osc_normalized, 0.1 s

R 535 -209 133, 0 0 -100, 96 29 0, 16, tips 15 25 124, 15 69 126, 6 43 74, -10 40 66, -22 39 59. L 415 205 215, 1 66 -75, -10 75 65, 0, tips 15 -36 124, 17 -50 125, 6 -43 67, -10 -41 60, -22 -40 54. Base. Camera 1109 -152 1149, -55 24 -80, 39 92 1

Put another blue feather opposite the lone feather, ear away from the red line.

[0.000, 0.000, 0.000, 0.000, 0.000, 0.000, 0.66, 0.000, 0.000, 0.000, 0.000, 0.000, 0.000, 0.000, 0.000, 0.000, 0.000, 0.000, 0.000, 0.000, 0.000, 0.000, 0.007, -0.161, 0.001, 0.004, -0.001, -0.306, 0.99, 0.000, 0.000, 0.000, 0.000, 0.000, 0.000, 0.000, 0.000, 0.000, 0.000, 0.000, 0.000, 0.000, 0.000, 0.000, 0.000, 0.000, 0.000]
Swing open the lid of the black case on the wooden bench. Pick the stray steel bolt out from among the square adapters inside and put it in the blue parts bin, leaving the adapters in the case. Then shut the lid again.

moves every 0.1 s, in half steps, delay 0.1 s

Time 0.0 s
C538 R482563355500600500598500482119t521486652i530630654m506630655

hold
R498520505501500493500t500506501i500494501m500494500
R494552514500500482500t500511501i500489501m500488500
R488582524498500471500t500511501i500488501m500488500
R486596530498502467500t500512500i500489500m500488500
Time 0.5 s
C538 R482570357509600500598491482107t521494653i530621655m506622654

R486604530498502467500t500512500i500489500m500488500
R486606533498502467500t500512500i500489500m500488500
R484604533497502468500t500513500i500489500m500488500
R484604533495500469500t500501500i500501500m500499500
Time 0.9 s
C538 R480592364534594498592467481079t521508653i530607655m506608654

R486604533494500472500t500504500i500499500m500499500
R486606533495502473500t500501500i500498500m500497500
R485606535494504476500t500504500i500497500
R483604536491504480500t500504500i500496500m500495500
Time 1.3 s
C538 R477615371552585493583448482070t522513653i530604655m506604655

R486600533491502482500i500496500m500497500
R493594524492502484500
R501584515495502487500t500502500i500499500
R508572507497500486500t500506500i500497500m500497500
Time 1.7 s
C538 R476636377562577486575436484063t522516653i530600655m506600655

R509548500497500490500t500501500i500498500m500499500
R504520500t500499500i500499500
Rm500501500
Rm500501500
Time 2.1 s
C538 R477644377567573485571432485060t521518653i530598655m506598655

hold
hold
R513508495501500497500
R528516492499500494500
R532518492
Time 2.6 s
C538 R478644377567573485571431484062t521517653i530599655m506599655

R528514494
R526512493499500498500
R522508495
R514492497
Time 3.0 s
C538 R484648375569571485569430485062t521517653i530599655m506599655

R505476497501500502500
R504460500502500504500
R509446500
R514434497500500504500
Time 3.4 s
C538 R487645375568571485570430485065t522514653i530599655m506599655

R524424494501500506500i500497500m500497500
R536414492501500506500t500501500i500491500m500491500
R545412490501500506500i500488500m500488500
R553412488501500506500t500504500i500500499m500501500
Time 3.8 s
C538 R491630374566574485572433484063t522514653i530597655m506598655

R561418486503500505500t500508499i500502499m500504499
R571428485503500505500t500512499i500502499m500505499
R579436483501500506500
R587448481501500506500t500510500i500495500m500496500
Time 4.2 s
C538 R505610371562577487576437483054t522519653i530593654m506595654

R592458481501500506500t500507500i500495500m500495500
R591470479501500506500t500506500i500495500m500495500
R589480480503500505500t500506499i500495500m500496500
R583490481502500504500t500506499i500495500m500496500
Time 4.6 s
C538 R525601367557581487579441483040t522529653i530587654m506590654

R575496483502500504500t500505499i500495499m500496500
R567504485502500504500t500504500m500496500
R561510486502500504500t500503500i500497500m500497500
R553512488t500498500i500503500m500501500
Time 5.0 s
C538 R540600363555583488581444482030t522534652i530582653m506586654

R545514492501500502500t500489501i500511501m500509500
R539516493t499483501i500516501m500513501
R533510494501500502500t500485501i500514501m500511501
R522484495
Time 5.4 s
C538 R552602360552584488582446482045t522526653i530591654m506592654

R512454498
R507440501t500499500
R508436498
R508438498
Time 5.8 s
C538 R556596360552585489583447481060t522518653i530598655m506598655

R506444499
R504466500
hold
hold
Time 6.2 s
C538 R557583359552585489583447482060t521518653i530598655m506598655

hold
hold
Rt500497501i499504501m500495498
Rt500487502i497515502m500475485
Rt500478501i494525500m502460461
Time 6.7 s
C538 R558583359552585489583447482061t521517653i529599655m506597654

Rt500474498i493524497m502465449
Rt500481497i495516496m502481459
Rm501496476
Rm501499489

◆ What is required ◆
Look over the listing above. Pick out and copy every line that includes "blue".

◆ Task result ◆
Put another blue feather opposite the lone feather, ear away from the red line.
Swing open the lid of the black case on the wooden bench. Pick the stray steel bolt out from among the square adapters inside and put it in the blue parts bin, leaving the adapters in the case. Then shut the lid again.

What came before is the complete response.